Original Post
August 3, 2011
(Bloomberg) -- It isn't the best time to be looking for a tax break from Congress as lawmakers focus their fiscal attention on reducing the U.S. budget deficit.
That hasn't stopped a bipartisan group of seven House lawmakers, including three who are members of the tax-writing Ways and Means committee, from backing legislation that would give new tax benefits to biotechnology, pharmaceutical and medical-device companies.
"Even in times of fiscal constraints, it is extremely important for us to create the environment for job creation," Representative Allyson Schwartz, a Pennsylvania Democrat and a sponsor of the measure, said about the timing of the bill. "This is very focused on what is a growth industry that does need incentives," she told Bloomberg Government in a phone interview.
The legislation would offer businesses in the area of "life sciences" a choice of two tax breaks: one is a credit of 40 percent for the first $150 million of research. That is double the current 20 percent research and development tax credit.
The other would be the opportunity to bring home to the U.S. up to $150 million annually in overseas profits at a low tax rate of 5.25 percent, with the requirement that the money be used to hire scientists or invest in research.
Repatriating Profits
Companies are subject now to a top marginal rate of 35 percent when repatriating overseas profits.
Both options could be renewed annually for five years.
Schwartz said the tax breaks are necessary because life sciences companies face increasing foreign competition and a weak U.S. economy that has imperiled the survival of young companies.
"I've talked to a number of start-ups who say they've struggled to maintain their solvency," said Schwartz, whose Philadelphia-area district is home to a division of New Brunswick, New Jersey-based health-care giant Johnson & Johnson.
The tax credit is targeted to smaller firms while the repatriation provision is expected to attract companies large enough to have overseas operations. Companies could switch between repatriation and tax credits in different years.
An analysis of the legislation prepared for a coalition of businesses and research institutes backing the plan estimates the bill would cost the U.S. Treasury $2.5 billion in forgone revenue over five years and $7.3 billion over 10 years.
The same report estimated that the legislation has the potential to create 580,000 jobs.
Job Creation
The tax holiday component is a relatively inexpensive way to promote job growth because it focuses on overseas profits that wouldn't be repatriated to the U.S. without a lower tax rate, said Brian Munroe, vice president for government relations for Chadds Ford, Pennsylvania-based Endo Pharmaceuticals Holdings Inc.
"Nobody believes that money's coming back" unless the tax rate drops, Munroe said.
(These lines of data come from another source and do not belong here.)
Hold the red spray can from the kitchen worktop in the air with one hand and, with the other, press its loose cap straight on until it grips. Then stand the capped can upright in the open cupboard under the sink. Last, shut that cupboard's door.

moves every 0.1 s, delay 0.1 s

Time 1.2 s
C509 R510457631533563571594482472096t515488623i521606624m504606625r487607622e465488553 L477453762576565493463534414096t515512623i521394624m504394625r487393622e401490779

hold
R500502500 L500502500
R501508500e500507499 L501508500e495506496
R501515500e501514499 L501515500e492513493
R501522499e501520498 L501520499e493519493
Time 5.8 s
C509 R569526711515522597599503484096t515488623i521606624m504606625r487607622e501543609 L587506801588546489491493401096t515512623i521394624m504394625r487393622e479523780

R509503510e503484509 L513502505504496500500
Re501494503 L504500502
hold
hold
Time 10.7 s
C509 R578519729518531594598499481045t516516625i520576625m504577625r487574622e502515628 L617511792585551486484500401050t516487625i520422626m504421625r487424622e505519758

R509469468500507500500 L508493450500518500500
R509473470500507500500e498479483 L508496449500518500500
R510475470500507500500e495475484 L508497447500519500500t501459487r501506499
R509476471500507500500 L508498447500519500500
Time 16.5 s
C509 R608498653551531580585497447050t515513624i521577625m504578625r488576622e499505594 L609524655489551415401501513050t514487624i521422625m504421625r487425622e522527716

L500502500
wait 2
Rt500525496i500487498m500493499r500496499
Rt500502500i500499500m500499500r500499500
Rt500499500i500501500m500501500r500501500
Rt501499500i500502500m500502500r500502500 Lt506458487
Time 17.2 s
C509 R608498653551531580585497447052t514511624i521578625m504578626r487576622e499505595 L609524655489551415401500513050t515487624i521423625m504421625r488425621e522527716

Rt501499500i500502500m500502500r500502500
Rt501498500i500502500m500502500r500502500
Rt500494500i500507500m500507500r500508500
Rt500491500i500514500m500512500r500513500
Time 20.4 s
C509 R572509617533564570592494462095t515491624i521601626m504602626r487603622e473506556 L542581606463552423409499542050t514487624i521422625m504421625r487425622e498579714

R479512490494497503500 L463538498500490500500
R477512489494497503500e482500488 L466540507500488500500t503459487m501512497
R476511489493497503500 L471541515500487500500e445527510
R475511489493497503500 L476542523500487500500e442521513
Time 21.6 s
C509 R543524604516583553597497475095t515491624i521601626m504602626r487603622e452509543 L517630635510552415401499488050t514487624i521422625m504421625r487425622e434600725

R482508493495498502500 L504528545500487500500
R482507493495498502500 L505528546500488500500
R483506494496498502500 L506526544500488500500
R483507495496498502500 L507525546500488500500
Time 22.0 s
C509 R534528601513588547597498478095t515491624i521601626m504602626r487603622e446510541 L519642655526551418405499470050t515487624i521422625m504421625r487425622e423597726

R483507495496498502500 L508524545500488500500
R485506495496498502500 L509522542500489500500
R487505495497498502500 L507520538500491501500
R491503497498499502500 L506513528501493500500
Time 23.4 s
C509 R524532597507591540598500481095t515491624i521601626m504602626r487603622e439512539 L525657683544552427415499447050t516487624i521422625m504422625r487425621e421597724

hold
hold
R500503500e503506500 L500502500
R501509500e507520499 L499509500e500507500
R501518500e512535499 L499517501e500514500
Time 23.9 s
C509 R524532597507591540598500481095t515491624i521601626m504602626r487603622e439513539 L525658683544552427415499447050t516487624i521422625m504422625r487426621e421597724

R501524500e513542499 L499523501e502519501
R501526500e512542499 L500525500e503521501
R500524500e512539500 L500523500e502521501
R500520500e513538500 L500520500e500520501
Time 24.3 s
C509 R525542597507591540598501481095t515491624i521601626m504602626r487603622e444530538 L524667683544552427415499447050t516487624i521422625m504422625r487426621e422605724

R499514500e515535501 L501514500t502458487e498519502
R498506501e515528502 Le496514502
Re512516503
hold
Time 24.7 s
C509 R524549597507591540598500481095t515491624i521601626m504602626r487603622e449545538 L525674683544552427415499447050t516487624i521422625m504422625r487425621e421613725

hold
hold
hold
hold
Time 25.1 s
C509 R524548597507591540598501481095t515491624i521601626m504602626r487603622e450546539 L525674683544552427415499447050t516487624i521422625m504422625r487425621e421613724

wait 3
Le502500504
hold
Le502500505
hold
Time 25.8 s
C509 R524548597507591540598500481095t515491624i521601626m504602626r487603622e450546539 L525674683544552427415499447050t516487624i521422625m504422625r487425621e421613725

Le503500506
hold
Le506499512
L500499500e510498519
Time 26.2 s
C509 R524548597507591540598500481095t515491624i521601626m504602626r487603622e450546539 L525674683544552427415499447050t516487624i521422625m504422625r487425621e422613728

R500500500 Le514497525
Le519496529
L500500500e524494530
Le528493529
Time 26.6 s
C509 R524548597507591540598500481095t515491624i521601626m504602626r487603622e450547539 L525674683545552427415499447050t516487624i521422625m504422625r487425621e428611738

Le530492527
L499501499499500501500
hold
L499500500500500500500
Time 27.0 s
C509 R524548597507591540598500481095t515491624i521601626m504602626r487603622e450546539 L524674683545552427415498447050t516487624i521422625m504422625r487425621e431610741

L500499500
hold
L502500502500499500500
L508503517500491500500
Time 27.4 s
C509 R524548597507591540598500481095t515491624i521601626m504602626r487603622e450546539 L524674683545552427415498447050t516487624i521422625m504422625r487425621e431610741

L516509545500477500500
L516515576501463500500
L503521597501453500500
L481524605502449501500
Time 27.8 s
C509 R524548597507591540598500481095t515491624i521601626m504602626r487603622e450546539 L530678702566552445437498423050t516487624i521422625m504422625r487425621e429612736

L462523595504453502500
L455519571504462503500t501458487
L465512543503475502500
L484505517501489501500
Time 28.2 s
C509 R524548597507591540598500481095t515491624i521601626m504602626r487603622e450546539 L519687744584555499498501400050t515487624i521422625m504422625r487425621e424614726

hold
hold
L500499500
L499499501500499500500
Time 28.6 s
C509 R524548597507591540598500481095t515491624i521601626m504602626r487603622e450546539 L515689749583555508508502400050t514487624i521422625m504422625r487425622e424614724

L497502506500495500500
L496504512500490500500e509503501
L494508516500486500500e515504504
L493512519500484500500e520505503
A 2004 tax holiday has been criticized because much of the repatriated money was spent on dividend buybacks and other non- employment items.
Munroe said the bill contains provisions aimed at ensuring that funds brought back to the U.S. at low tax rates would be used for research and not diverted for other uses.
Research Spending
Under the House bill, and a companion Senate version introduced by Pennsylvania Democrat Robert Casey, repatriated funds must be kept separate from other company accounts and the company must certify that its research spending has increased from previous years.
While sponsors say the bill targets small and midsized companies, members of the business coalition supporting it include large multinational companies that also are eligible for the tax break.
The legislation was sharply criticized as a wasteful subsidy to business by Steve Wamhoff, legislative director of Citizens for Tax Justice, a Washington tax policy research group that advocates curbing corporate tax breaks.
Wamhoff said the tax subsidies would pay for research that would be done in any case, even without the tax break.
'Money Is Fungible'
"You can't tell a corporation what to do," Wamhoff said in a phone interview. "Money is fungible."
The life sciences proposal has political heft behind it in Congress. The main sponsor, Devin Nunes, a California Republican, along with co-sponsors Pennsylvania Republican Jim Gerlach and New Jersey Democrat Bill Pascrell Jr., are members of the tax-writing Ways and Means Committee, to which the measure has been referred.
The bill is being considered amid signs that after a long slump, venture capital is beginning to flow back into biotechnology firms.
Munroe said the intensity of competition from Singapore, China, India and other growing economies justifies using tax policy to reinforce private sector efforts to expand biotechnology and related industries.